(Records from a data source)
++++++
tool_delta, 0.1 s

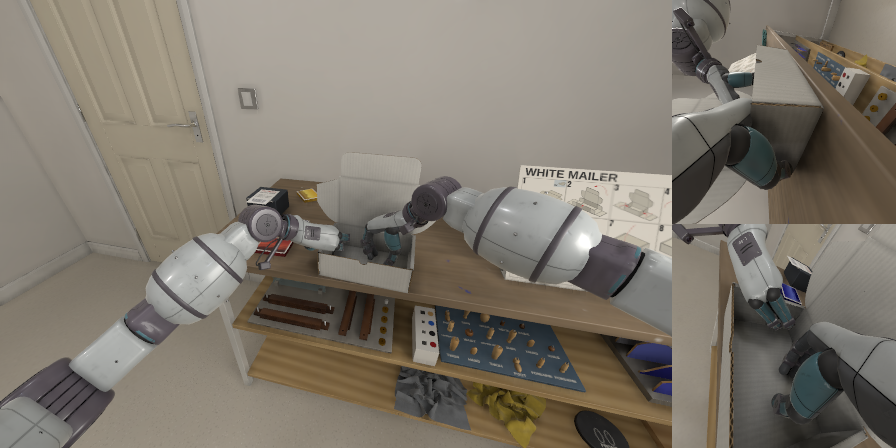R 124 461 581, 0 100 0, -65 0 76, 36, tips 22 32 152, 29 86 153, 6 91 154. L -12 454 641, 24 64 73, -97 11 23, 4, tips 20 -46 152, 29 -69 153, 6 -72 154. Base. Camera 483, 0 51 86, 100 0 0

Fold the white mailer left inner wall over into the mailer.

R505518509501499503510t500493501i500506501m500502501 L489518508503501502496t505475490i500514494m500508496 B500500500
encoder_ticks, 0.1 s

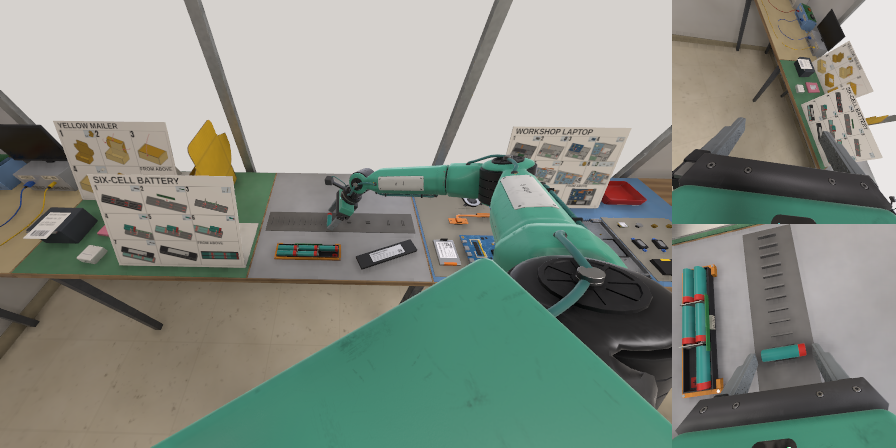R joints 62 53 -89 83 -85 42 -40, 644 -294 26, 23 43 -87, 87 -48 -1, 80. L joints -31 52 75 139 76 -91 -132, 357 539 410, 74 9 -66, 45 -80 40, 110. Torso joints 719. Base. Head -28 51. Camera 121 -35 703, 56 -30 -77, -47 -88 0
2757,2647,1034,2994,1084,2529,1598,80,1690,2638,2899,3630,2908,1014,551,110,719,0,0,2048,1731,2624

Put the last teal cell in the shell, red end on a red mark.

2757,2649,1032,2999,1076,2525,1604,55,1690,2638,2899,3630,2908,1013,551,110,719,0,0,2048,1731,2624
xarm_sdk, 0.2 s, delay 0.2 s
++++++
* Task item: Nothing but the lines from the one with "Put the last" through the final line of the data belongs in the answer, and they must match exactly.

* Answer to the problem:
Put the last teal cell in the shell, red end on a red mark.

2757,2649,1032,2999,1076,2525,1604,55,1690,2638,2899,3630,2908,1013,551,110,719,0,0,2048,1731,2624
xarm_sdk, 0.2 s, delay 0.2 s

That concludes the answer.